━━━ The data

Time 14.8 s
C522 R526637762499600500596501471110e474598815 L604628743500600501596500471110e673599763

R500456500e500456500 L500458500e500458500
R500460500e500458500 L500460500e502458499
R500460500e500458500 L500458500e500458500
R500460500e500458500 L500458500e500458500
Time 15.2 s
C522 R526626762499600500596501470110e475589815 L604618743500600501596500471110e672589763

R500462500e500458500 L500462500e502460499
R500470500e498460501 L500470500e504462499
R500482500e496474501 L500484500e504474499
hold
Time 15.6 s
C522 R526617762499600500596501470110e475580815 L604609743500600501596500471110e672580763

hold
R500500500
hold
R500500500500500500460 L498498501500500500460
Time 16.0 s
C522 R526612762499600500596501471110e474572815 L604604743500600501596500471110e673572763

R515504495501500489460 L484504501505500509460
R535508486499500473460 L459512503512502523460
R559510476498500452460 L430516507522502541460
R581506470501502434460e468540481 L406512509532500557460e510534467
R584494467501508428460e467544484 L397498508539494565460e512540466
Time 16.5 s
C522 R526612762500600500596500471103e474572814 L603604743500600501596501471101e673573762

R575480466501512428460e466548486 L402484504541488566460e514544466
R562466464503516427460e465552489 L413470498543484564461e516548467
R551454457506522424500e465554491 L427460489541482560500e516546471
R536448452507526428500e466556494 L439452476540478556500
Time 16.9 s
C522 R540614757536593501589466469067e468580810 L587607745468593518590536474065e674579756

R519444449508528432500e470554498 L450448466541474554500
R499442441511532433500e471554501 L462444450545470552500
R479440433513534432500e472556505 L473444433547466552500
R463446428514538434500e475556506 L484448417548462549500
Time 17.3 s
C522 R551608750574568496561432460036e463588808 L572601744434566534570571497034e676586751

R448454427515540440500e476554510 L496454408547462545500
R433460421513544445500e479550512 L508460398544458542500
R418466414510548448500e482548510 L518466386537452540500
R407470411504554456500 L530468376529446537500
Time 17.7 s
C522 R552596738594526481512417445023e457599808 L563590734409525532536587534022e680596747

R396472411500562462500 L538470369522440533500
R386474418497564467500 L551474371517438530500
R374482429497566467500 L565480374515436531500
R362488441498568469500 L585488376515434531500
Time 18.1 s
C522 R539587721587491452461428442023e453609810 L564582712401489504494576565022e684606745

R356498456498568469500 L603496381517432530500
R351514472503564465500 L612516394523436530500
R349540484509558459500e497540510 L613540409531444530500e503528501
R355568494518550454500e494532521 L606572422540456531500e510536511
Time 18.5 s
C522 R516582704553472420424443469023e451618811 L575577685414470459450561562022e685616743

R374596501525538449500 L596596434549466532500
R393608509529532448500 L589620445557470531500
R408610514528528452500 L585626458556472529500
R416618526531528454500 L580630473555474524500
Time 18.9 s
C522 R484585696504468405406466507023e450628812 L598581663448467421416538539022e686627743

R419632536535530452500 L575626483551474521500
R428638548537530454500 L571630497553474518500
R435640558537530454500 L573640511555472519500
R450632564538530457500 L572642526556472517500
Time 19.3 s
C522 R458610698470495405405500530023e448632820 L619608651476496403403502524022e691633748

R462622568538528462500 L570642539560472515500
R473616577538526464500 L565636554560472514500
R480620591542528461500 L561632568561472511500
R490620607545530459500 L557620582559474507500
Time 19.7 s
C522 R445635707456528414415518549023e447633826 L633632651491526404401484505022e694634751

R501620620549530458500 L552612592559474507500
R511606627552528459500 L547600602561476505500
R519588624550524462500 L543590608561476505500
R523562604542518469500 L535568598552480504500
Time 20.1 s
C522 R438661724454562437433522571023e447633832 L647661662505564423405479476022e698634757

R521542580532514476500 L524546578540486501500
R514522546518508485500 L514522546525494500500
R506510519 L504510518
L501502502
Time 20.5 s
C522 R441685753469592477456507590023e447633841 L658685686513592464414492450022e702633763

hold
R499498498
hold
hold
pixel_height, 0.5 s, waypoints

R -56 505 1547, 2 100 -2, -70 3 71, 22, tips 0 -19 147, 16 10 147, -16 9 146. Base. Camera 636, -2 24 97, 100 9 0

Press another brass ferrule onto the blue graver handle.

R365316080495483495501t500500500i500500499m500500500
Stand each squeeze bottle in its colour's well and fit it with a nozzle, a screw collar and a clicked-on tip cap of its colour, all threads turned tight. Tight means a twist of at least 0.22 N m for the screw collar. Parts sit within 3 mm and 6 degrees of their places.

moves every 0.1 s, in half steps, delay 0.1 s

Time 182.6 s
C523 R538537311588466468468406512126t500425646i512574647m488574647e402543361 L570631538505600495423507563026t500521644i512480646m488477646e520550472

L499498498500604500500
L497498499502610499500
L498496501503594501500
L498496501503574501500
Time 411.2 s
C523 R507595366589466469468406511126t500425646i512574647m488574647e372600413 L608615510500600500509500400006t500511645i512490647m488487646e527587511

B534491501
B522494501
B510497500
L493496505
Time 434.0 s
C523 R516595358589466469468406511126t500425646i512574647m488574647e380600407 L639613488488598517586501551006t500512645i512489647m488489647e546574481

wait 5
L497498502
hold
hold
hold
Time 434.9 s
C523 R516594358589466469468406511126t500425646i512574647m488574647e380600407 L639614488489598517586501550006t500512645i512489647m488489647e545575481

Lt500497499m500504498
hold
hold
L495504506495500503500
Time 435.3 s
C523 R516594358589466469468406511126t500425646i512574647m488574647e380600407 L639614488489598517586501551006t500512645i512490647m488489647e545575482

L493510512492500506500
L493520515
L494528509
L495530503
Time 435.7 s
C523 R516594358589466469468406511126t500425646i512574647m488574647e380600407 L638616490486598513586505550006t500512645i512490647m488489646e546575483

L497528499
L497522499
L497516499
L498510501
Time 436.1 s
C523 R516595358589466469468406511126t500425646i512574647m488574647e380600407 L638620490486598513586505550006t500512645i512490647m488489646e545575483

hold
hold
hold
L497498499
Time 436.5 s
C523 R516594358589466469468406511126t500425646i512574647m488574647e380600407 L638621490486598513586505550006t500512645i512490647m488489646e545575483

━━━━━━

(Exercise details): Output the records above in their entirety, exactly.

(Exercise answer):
Time 14.8 s
C522 R526637762499600500596501471110e474598815 L604628743500600501596500471110e673599763

R500456500e500456500 L500458500e500458500
R500460500e500458500 L500460500e502458499
R500460500e500458500 L500458500e500458500
R500460500e500458500 L500458500e500458500
Time 15.2 s
C522 R526626762499600500596501470110e475589815 L604618743500600501596500471110e672589763

R500462500e500458500 L500462500e502460499
R500470500e498460501 L500470500e504462499
R500482500e496474501 L500484500e504474499
hold
Time 15.6 s
C522 R526617762499600500596501470110e475580815 L604609743500600501596500471110e672580763

hold
R500500500
hold
R500500500500500500460 L498498501500500500460
Time 16.0 s
C522 R526612762499600500596501471110e474572815 L604604743500600501596500471110e673572763

R515504495501500489460 L484504501505500509460
R535508486499500473460 L459512503512502523460
R559510476498500452460 L430516507522502541460
R581506470501502434460e468540481 L406512509532500557460e510534467
R584494467501508428460e467544484 L397498508539494565460e512540466
Time 16.5 s
C522 R526612762500600500596500471103e474572814 L603604743500600501596501471101e673573762

R575480466501512428460e466548486 L402484504541488566460e514544466
R562466464503516427460e465552489 L413470498543484564461e516548467
R551454457506522424500e465554491 L427460489541482560500e516546471
R536448452507526428500e466556494 L439452476540478556500
Time 16.9 s
C522 R540614757536593501589466469067e468580810 L587607745468593518590536474065e674579756

R519444449508528432500e470554498 L450448466541474554500
R499442441511532433500e471554501 L462444450545470552500
R479440433513534432500e472556505 L473444433547466552500
R463446428514538434500e475556506 L484448417548462549500
Time 17.3 s
C522 R551608750574568496561432460036e463588808 L572601744434566534570571497034e676586751

R448454427515540440500e476554510 L496454408547462545500
R433460421513544445500e479550512 L508460398544458542500
R418466414510548448500e482548510 L518466386537452540500
R407470411504554456500 L530468376529446537500
Time 17.7 s
C522 R552596738594526481512417445023e457599808 L563590734409525532536587534022e680596747

R396472411500562462500 L538470369522440533500
R386474418497564467500 L551474371517438530500
R374482429497566467500 L565480374515436531500
R362488441498568469500 L585488376515434531500
Time 18.1 s
C522 R539587721587491452461428442023e453609810 L564582712401489504494576565022e684606745

R356498456498568469500 L603496381517432530500
R351514472503564465500 L612516394523436530500
R349540484509558459500e497540510 L613540409531444530500e503528501
R355568494518550454500e494532521 L606572422540456531500e510536511
Time 18.5 s
C522 R516582704553472420424443469023e451618811 L575577685414470459450561562022e685616743

R374596501525538449500 L596596434549466532500
R393608509529532448500 L589620445557470531500
R408610514528528452500 L585626458556472529500
R416618526531528454500 L580630473555474524500
Time 18.9 s
C522 R484585696504468405406466507023e450628812 L598581663448467421416538539022e686627743

R419632536535530452500 L575626483551474521500
R428638548537530454500 L571630497553474518500
R435640558537530454500 L573640511555472519500
R450632564538530457500 L572642526556472517500
Time 19.3 s
C522 R458610698470495405405500530023e448632820 L619608651476496403403502524022e691633748

R462622568538528462500 L570642539560472515500
R473616577538526464500 L565636554560472514500
R480620591542528461500 L561632568561472511500
R490620607545530459500 L557620582559474507500
Time 19.7 s
C522 R445635707456528414415518549023e447633826 L633632651491526404401484505022e694634751

R501620620549530458500 L552612592559474507500
R511606627552528459500 L547600602561476505500
R519588624550524462500 L543590608561476505500
R523562604542518469500 L535568598552480504500
Time 20.1 s
C522 R438661724454562437433522571023e447633832 L647661662505564423405479476022e698634757

R521542580532514476500 L524546578540486501500
R514522546518508485500 L514522546525494500500
R506510519 L504510518
L501502502
Time 20.5 s
C522 R441685753469592477456507590023e447633841 L658685686513592464414492450022e702633763

hold
R499498498
hold
hold
pixel_height, 0.5 s, waypoints

R -56 505 1547, 2 100 -2, -70 3 71, 22, tips 0 -19 147, 16 10 147, -16 9 146. Base. Camera 636, -2 24 97, 100 9 0

Press another brass ferrule onto the blue graver handle.

R365316080495483495501t500500500i500500499m500500500
Stand each squeeze bottle in its colour's well and fit it with a nozzle, a screw collar and a clicked-on tip cap of its colour, all threads turned tight. Tight means a twist of at least 0.22 N m for the screw collar. Parts sit within 3 mm and 6 degrees of their places.

moves every 0.1 s, in half steps, delay 0.1 s

Time 182.6 s
C523 R538537311588466468468406512126t500425646i512574647m488574647e402543361 L570631538505600495423507563026t500521644i512480646m488477646e520550472

L499498498500604500500
L497498499502610499500
L498496501503594501500
L498496501503574501500
Time 411.2 s
C523 R507595366589466469468406511126t500425646i512574647m488574647e372600413 L608615510500600500509500400006t500511645i512490647m488487646e527587511

B534491501
B522494501
B510497500
L493496505
Time 434.0 s
C523 R516595358589466469468406511126t500425646i512574647m488574647e380600407 L639613488488598517586501551006t500512645i512489647m488489647e546574481

wait 5
L497498502
hold
hold
hold
Time 434.9 s
C523 R516594358589466469468406511126t500425646i512574647m488574647e380600407 L639614488489598517586501550006t500512645i512489647m488489647e545575481

Lt500497499m500504498
hold
hold
L495504506495500503500
Time 435.3 s
C523 R516594358589466469468406511126t500425646i512574647m488574647e380600407 L639614488489598517586501551006t500512645i512490647m488489647e545575482

L493510512492500506500
L493520515
L494528509
L495530503
Time 435.7 s
C523 R516594358589466469468406511126t500425646i512574647m488574647e380600407 L638616490486598513586505550006t500512645i512490647m488489646e546575483

L497528499
L497522499
L497516499
L498510501
Time 436.1 s
C523 R516595358589466469468406511126t500425646i512574647m488574647e380600407 L638620490486598513586505550006t500512645i512490647m488489646e545575483

hold
hold
hold
L497498499
Time 436.5 s
C523 R516594358589466469468406511126t500425646i512574647m488574647e380600407 L638621490486598513586505550006t500512645i512490647m488489646e545575483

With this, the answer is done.